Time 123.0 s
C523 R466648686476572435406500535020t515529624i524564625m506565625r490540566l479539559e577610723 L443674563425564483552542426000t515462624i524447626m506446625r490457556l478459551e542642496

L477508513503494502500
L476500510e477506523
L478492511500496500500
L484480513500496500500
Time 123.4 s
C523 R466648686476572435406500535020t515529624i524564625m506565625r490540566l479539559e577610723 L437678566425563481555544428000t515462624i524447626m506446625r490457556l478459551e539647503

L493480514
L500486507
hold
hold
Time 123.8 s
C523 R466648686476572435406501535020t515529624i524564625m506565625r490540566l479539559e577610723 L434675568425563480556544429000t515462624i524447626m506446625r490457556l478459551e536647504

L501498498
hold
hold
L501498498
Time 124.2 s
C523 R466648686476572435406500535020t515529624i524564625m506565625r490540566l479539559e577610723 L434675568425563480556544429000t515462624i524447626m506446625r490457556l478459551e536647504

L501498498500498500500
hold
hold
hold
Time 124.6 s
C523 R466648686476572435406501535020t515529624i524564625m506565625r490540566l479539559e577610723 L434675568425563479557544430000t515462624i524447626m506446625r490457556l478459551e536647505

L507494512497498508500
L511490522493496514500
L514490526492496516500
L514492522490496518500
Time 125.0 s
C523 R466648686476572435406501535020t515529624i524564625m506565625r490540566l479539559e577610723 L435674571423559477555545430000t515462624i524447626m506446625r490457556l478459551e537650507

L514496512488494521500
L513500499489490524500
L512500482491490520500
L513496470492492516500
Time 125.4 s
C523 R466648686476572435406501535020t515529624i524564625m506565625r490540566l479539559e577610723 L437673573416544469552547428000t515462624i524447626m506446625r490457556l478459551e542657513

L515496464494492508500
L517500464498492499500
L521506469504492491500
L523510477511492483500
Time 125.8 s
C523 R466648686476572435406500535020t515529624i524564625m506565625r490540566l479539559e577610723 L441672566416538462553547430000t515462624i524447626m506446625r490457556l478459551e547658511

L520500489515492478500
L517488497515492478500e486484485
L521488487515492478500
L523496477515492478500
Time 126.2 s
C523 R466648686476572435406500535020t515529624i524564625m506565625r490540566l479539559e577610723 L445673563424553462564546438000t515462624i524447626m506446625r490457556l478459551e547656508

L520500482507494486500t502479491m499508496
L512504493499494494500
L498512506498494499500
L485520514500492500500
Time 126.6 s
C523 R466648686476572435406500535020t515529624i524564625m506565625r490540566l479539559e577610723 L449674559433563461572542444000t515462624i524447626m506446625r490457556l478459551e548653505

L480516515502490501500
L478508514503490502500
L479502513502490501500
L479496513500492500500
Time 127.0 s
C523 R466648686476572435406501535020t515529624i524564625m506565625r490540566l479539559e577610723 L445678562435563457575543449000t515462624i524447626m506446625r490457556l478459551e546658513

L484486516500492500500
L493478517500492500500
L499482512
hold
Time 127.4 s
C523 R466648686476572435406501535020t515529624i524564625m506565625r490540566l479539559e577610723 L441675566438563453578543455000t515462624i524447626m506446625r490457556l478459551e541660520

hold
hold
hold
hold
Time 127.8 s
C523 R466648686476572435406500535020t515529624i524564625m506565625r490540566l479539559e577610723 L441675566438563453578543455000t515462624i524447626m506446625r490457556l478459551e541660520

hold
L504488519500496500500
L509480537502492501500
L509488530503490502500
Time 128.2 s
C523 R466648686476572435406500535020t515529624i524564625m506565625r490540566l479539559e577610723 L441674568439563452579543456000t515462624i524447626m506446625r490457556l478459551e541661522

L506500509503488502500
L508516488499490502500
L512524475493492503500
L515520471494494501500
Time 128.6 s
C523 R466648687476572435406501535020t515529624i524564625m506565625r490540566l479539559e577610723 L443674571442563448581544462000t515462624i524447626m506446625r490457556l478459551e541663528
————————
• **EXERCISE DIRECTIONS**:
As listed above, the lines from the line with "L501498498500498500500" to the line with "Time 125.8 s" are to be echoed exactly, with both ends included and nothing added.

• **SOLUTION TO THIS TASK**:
L501498498500498500500
hold
hold
hold
Time 124.6 s
C523 R466648686476572435406501535020t515529624i524564625m506565625r490540566l479539559e577610723 L434675568425563479557544430000t515462624i524447626m506446625r490457556l478459551e536647505

L507494512497498508500
L511490522493496514500
L514490526492496516500
L514492522490496518500
Time 125.0 s
C523 R466648686476572435406501535020t515529624i524564625m506565625r490540566l479539559e577610723 L435674571423559477555545430000t515462624i524447626m506446625r490457556l478459551e537650507

L514496512488494521500
L513500499489490524500
L512500482491490520500
L513496470492492516500
Time 125.4 s
C523 R466648686476572435406501535020t515529624i524564625m506565625r490540566l479539559e577610723 L437673573416544469552547428000t515462624i524447626m506446625r490457556l478459551e542657513

L515496464494492508500
L517500464498492499500
L521506469504492491500
L523510477511492483500
Time 125.8 s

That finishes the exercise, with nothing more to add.